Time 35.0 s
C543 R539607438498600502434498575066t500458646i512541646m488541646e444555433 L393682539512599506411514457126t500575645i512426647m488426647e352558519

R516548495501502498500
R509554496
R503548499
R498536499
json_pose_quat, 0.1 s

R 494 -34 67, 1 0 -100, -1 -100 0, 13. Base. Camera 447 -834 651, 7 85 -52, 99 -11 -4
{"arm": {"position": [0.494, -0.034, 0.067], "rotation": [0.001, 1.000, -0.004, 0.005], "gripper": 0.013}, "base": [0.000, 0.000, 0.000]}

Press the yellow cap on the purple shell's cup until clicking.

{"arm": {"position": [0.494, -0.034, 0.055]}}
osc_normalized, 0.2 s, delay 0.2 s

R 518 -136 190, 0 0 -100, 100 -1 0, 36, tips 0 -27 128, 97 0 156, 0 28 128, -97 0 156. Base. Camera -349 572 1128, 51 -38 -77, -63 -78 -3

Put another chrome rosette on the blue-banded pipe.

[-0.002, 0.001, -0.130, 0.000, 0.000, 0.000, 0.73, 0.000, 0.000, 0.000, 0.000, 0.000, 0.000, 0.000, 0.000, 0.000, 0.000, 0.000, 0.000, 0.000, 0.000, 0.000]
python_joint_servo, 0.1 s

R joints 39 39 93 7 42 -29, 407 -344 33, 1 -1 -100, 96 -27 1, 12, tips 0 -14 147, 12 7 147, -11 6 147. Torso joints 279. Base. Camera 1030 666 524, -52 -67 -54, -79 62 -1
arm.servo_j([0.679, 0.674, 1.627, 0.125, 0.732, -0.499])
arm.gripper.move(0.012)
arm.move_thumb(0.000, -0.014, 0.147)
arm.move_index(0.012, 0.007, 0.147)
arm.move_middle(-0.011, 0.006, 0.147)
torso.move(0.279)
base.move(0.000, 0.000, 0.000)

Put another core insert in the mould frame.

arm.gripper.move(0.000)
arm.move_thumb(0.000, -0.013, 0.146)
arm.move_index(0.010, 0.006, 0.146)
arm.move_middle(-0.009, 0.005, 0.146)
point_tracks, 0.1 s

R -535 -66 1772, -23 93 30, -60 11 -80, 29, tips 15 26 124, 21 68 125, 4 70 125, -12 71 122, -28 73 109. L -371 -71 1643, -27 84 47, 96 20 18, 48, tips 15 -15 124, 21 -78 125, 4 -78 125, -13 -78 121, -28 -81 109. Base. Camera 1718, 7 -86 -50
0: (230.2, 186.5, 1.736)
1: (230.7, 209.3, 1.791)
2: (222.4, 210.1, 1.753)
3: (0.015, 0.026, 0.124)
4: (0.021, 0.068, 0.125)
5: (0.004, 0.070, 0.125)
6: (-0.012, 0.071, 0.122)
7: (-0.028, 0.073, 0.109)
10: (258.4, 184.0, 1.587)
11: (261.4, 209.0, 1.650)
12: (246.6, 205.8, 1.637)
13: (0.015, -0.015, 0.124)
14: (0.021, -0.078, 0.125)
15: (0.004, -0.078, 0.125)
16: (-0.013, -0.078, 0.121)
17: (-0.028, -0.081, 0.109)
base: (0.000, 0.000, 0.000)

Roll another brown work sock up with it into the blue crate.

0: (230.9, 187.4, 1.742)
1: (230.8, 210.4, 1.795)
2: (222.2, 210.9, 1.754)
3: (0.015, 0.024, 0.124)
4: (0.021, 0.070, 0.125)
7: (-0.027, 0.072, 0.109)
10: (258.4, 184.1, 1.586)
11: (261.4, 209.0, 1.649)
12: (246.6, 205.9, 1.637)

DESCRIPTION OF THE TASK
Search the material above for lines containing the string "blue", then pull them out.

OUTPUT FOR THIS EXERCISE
Put another chrome rosette on the blue-banded pipe.
Roll another brown work sock up with it into the blue crate.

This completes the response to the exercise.